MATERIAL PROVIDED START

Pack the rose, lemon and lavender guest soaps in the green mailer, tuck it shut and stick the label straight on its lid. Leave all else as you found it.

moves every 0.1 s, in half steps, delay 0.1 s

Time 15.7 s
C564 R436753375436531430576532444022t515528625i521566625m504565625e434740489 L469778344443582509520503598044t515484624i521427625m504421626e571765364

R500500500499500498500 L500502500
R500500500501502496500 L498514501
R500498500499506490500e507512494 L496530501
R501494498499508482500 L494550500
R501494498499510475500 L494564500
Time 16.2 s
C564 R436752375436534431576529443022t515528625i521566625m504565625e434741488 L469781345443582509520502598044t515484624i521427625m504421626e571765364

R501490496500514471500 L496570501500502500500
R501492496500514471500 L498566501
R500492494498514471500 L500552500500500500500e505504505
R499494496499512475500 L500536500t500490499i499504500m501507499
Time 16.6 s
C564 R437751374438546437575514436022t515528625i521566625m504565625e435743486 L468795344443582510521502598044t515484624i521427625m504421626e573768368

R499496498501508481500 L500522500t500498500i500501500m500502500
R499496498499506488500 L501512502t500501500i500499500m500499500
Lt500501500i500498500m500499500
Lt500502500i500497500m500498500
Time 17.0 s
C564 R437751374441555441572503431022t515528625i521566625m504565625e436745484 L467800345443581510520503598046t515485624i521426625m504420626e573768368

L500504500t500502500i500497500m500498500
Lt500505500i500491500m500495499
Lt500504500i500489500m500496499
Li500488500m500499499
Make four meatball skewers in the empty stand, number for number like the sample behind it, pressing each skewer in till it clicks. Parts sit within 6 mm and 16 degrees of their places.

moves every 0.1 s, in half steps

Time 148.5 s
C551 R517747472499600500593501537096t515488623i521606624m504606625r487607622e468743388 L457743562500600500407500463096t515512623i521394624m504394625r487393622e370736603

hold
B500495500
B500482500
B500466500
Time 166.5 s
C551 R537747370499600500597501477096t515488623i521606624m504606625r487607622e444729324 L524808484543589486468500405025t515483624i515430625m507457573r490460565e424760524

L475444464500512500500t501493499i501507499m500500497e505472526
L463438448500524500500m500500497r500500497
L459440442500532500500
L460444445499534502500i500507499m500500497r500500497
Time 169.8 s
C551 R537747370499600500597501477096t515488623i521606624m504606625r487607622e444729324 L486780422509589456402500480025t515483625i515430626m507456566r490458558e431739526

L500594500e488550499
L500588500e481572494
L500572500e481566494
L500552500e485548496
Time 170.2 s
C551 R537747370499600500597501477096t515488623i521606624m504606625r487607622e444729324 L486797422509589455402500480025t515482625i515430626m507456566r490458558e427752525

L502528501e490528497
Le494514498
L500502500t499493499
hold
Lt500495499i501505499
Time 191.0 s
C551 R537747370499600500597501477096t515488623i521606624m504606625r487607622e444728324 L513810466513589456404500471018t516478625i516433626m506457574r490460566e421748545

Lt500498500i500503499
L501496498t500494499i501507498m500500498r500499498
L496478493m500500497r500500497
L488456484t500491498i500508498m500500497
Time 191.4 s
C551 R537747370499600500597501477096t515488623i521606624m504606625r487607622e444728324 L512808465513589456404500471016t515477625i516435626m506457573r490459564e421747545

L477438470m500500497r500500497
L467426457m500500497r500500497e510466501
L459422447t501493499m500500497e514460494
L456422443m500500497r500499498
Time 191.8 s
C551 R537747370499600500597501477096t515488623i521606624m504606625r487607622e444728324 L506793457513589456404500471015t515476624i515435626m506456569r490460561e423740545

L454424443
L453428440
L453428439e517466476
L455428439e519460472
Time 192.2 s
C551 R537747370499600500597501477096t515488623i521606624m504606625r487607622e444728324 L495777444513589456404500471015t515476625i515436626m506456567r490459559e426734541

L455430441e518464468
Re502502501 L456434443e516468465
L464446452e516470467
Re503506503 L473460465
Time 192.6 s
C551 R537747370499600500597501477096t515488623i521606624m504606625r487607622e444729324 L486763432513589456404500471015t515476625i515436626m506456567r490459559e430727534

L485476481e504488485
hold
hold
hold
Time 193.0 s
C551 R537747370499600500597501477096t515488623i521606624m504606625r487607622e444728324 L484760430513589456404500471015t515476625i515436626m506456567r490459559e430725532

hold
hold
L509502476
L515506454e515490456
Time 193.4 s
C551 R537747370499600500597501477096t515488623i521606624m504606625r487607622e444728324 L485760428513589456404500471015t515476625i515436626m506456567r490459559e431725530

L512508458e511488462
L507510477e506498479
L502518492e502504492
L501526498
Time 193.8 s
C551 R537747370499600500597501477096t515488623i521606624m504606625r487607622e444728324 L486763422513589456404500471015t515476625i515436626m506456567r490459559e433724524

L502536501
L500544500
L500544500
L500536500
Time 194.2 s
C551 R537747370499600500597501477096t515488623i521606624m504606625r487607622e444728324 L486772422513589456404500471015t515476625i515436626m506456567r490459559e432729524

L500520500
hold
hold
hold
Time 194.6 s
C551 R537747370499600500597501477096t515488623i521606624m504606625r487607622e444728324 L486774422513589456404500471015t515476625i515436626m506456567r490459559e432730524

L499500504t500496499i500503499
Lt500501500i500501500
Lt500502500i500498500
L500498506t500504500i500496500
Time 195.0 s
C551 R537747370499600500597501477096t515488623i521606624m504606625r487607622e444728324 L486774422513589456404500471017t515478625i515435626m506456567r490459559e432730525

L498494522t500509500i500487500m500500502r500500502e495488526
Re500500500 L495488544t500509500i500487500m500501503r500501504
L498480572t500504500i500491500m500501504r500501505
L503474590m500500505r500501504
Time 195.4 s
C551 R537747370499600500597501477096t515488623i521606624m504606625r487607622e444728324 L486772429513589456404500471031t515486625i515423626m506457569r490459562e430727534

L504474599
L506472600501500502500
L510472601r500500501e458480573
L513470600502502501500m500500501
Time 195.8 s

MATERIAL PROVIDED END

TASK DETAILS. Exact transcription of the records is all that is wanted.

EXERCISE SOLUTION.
Pack the rose, lemon and lavender guest soaps in the green mailer, tuck it shut and stick the label straight on its lid. Leave all else as you found it.

moves every 0.1 s, in half steps, delay 0.1 s

Time 15.7 s
C564 R436753375436531430576532444022t515528625i521566625m504565625e434740489 L469778344443582509520503598044t515484624i521427625m504421626e571765364

R500500500499500498500 L500502500
R500500500501502496500 L498514501
R500498500499506490500e507512494 L496530501
R501494498499508482500 L494550500
R501494498499510475500 L494564500
Time 16.2 s
C564 R436752375436534431576529443022t515528625i521566625m504565625e434741488 L469781345443582509520502598044t515484624i521427625m504421626e571765364

R501490496500514471500 L496570501500502500500
R501492496500514471500 L498566501
R500492494498514471500 L500552500500500500500e505504505
R499494496499512475500 L500536500t500490499i499504500m501507499
Time 16.6 s
C564 R437751374438546437575514436022t515528625i521566625m504565625e435743486 L468795344443582510521502598044t515484624i521427625m504421626e573768368

R499496498501508481500 L500522500t500498500i500501500m500502500
R499496498499506488500 L501512502t500501500i500499500m500499500
Lt500501500i500498500m500499500
Lt500502500i500497500m500498500
Time 17.0 s
C564 R437751374441555441572503431022t515528625i521566625m504565625e436745484 L467800345443581510520503598046t515485624i521426625m504420626e573768368

L500504500t500502500i500497500m500498500
Lt500505500i500491500m500495499
Lt500504500i500489500m500496499
Li500488500m500499499
Make four meatball skewers in the empty stand, number for number like the sample behind it, pressing each skewer in till it clicks. Parts sit within 6 mm and 16 degrees of their places.

moves every 0.1 s, in half steps

Time 148.5 s
C551 R517747472499600500593501537096t515488623i521606624m504606625r487607622e468743388 L457743562500600500407500463096t515512623i521394624m504394625r487393622e370736603

hold
B500495500
B500482500
B500466500
Time 166.5 s
C551 R537747370499600500597501477096t515488623i521606624m504606625r487607622e444729324 L524808484543589486468500405025t515483624i515430625m507457573r490460565e424760524

L475444464500512500500t501493499i501507499m500500497e505472526
L463438448500524500500m500500497r500500497
L459440442500532500500
L460444445499534502500i500507499m500500497r500500497
Time 169.8 s
C551 R537747370499600500597501477096t515488623i521606624m504606625r487607622e444729324 L486780422509589456402500480025t515483625i515430626m507456566r490458558e431739526

L500594500e488550499
L500588500e481572494
L500572500e481566494
L500552500e485548496
Time 170.2 s
C551 R537747370499600500597501477096t515488623i521606624m504606625r487607622e444729324 L486797422509589455402500480025t515482625i515430626m507456566r490458558e427752525

L502528501e490528497
Le494514498
L500502500t499493499
hold
Lt500495499i501505499
Time 191.0 s
C551 R537747370499600500597501477096t515488623i521606624m504606625r487607622e444728324 L513810466513589456404500471018t516478625i516433626m506457574r490460566e421748545

Lt500498500i500503499
L501496498t500494499i501507498m500500498r500499498
L496478493m500500497r500500497
L488456484t500491498i500508498m500500497
Time 191.4 s
C551 R537747370499600500597501477096t515488623i521606624m504606625r487607622e444728324 L512808465513589456404500471016t515477625i516435626m506457573r490459564e421747545

L477438470m500500497r500500497
L467426457m500500497r500500497e510466501
L459422447t501493499m500500497e514460494
L456422443m500500497r500499498
Time 191.8 s
C551 R537747370499600500597501477096t515488623i521606624m504606625r487607622e444728324 L506793457513589456404500471015t515476624i515435626m506456569r490460561e423740545

L454424443
L453428440
L453428439e517466476
L455428439e519460472
Time 192.2 s
C551 R537747370499600500597501477096t515488623i521606624m504606625r487607622e444728324 L495777444513589456404500471015t515476625i515436626m506456567r490459559e426734541

L455430441e518464468
Re502502501 L456434443e516468465
L464446452e516470467
Re503506503 L473460465
Time 192.6 s
C551 R537747370499600500597501477096t515488623i521606624m504606625r487607622e444729324 L486763432513589456404500471015t515476625i515436626m506456567r490459559e430727534

L485476481e504488485
hold
hold
hold
Time 193.0 s
C551 R537747370499600500597501477096t515488623i521606624m504606625r487607622e444728324 L484760430513589456404500471015t515476625i515436626m506456567r490459559e430725532

hold
hold
L509502476
L515506454e515490456
Time 193.4 s
C551 R537747370499600500597501477096t515488623i521606624m504606625r487607622e444728324 L485760428513589456404500471015t515476625i515436626m506456567r490459559e431725530

L512508458e511488462
L507510477e506498479
L502518492e502504492
L501526498
Time 193.8 s
C551 R537747370499600500597501477096t515488623i521606624m504606625r487607622e444728324 L486763422513589456404500471015t515476625i515436626m506456567r490459559e433724524

L502536501
L500544500
L500544500
L500536500
Time 194.2 s
C551 R537747370499600500597501477096t515488623i521606624m504606625r487607622e444728324 L486772422513589456404500471015t515476625i515436626m506456567r490459559e432729524

L500520500
hold
hold
hold
Time 194.6 s
C551 R537747370499600500597501477096t515488623i521606624m504606625r487607622e444728324 L486774422513589456404500471015t515476625i515436626m506456567r490459559e432730524

L499500504t500496499i500503499
Lt500501500i500501500
Lt500502500i500498500
L500498506t500504500i500496500
Time 195.0 s
C551 R537747370499600500597501477096t515488623i521606624m504606625r487607622e444728324 L486774422513589456404500471017t515478625i515435626m506456567r490459559e432730525

L498494522t500509500i500487500m500500502r500500502e495488526
Re500500500 L495488544t500509500i500487500m500501503r500501504
L498480572t500504500i500491500m500501504r500501505
L503474590m500500505r500501504
Time 195.4 s
C551 R537747370499600500597501477096t515488623i521606624m504606625r487607622e444728324 L486772429513589456404500471031t515486625i515423626m506457569r490459562e430727534

L504474599
L506472600501500502500
L510472601r500500501e458480573
L513470600502502501500m500500501
Time 195.8 s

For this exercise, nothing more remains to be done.